The company’s consolidated financial statements are prepared in accordance with generally accepted accounting principles in the United States (“GAAP”). It uses a non-GAAP financial measure to evaluate its results of operations and as a supplemental indicator of operating performance. The non-GAAP financial measure that is used is Adjusted EBITDA. Adjusted EBITDA (as defined below) is considered a non-GAAP financial measure as defined by Regulation G promulgated by the SEC under the Securities Act of 1933, as amended. Management believes this non-GAAP financial measure enhances the understanding of the company’s historical and current financial results and enables the board of directors and management to analyze and evaluate financial and strategic planning decisions that will directly affect operating decisions and investments. The presentation of Adjusted EBITDA should not be construed as an inference that future results will be unaffected by unusual or non-recurring items or by non-cash items. This non-GAAP financial measure should be considered in addition to, rather than as a substitute for, the company’s actual operating results included in its condensed consolidated financial statements.

“Adjusted EBITDA” means earnings before interest, taxes, depreciation, amortization and non-cash share-based compensation expense, and also includes the gain on bargain purchase of subsidiary and adjustments for other identified charges such as costs incurred to form the company and to prepare for the offering of its Class A common stock to the public, prior to its IPO. Identified charges also include the cost of maintaining a board of directors prior to being a publicly traded company. As the IPO has been completed, director fees will be deducted from Adjusted EBITDA going forward. Adjusted EBITDA is not an earnings measure recognized by GAAP and does not have a standardized meaning prescribed by GAAP; accordingly, Adjusted EBITDA may not be comparable to similar measures presented by other companies. Management believes Adjusted EBITDA to be a meaningful indicator of the company’s performance that provides useful information to investors regarding its financial condition and results of operations. The most comparable GAAP measure is operating income.

 

A reconciliation of net loss to Adjusted EBITDA is provided in the company’s Annual Report on Form 10-K for the year ended December 31, 2020 under “Management’s Discussion and Analysis of Financial Condition and Results of Operations – Reconciliation of Unaudited Historical Results to Adjusted EBITDA.”

 

FORWARD-LOOKING STATEMENTS

This press release includes forward-looking statements that involve risks and uncertainties. Forward-looking statements are statements that are not historical facts. Such forward-looking statements are subject to risks (including those set forth in the Annual Report on Form 10-K, filed with the Securities and Exchange Commission on March 31, 2021) and uncertainties which could cause actual results to differ from the forward-looking statements.
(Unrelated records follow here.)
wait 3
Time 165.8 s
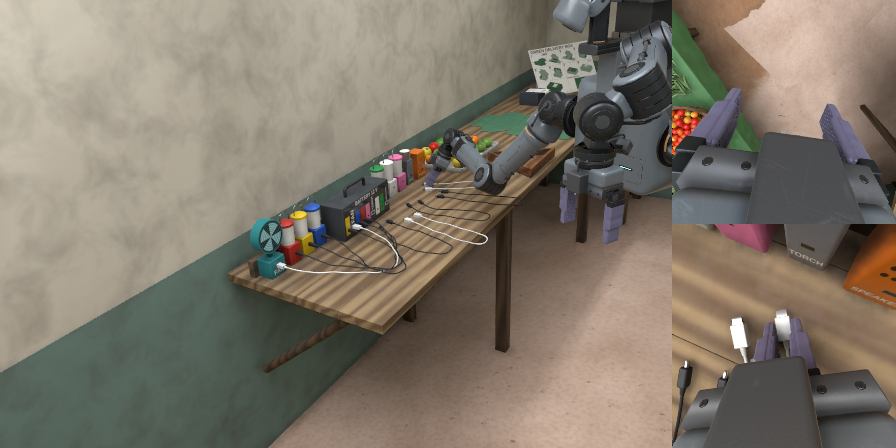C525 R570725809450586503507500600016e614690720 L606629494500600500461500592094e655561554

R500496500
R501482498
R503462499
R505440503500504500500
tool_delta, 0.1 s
The company expressly disclaims any obligations or undertaking to release publicly any updates or revisions to any forward-looking statements contained herein to reflect any change in the company’s expectations with respect thereto or any change in events, conditions or circumstances on which any statement is based. Investors should realize that if our underlying assumptions for the projections contained herein prove inaccurate or that known or unknown risks or uncertainties materialize, actual results could vary materially from our expectations and projections.